The awesomeness of Superman aside, perhaps the best thing about Action Comics 14 is seeing Tyson drawn wearing one of his signature star-themed vests [source: Holmes].

5: Hosted the 'Cosmos' Reboot

More than three decades after Carl Sagan's groundbreaking and iconic series, 'Cosmos: A Personal Voyage,' Tyson starred in an updated version.
FOX via Getty Images

Thirty-four years after "Cosmos: A Personal Voyage" debuted, a fan helped bring it to life again. Only this was no ordinary fan. It was Neil deGrasse Tyson, who in 2014 hosted "Cosmos: A Spacetime Odyssey" on Fox TV and the National Geographic Channel -- and introduced a new generation to the mysteries of the universe.

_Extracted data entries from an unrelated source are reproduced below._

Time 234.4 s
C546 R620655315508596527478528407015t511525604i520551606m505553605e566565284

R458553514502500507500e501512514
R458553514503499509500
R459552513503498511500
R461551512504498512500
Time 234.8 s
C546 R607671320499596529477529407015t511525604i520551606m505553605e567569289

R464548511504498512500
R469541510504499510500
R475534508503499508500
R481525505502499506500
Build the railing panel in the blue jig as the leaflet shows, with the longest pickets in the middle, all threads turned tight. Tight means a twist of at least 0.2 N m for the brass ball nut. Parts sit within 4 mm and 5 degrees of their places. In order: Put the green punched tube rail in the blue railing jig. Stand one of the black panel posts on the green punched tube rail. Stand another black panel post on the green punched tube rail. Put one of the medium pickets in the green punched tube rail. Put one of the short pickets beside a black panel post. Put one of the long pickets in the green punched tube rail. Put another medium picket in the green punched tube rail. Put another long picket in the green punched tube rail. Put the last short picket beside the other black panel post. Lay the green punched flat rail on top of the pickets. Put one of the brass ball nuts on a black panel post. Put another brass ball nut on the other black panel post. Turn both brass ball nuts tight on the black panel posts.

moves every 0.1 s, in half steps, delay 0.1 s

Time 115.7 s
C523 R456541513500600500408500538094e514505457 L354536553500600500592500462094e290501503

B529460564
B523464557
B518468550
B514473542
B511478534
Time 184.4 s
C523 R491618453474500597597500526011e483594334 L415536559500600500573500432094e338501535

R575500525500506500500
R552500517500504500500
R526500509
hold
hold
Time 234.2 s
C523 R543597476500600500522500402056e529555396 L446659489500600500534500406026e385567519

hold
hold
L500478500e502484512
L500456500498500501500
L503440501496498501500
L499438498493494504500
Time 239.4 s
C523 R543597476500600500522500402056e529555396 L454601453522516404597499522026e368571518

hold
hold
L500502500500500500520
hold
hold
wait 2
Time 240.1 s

Tyson's 13-episode "Cosmos" series presented some big shoes to fill. The original series was the most-watched show on U.S. public television for an entire decade. The host was Tyson's mentor, Carl Sagan, who died in 1996. Sagan's widow, Ann Druyan, a writer on the original series, was a writer for the "Cosmos" reboot, which often gave a nod to Sagan through location or reference. The first episode, for example, began on the California coast in the same spot Sagan filmed more than three decades ago.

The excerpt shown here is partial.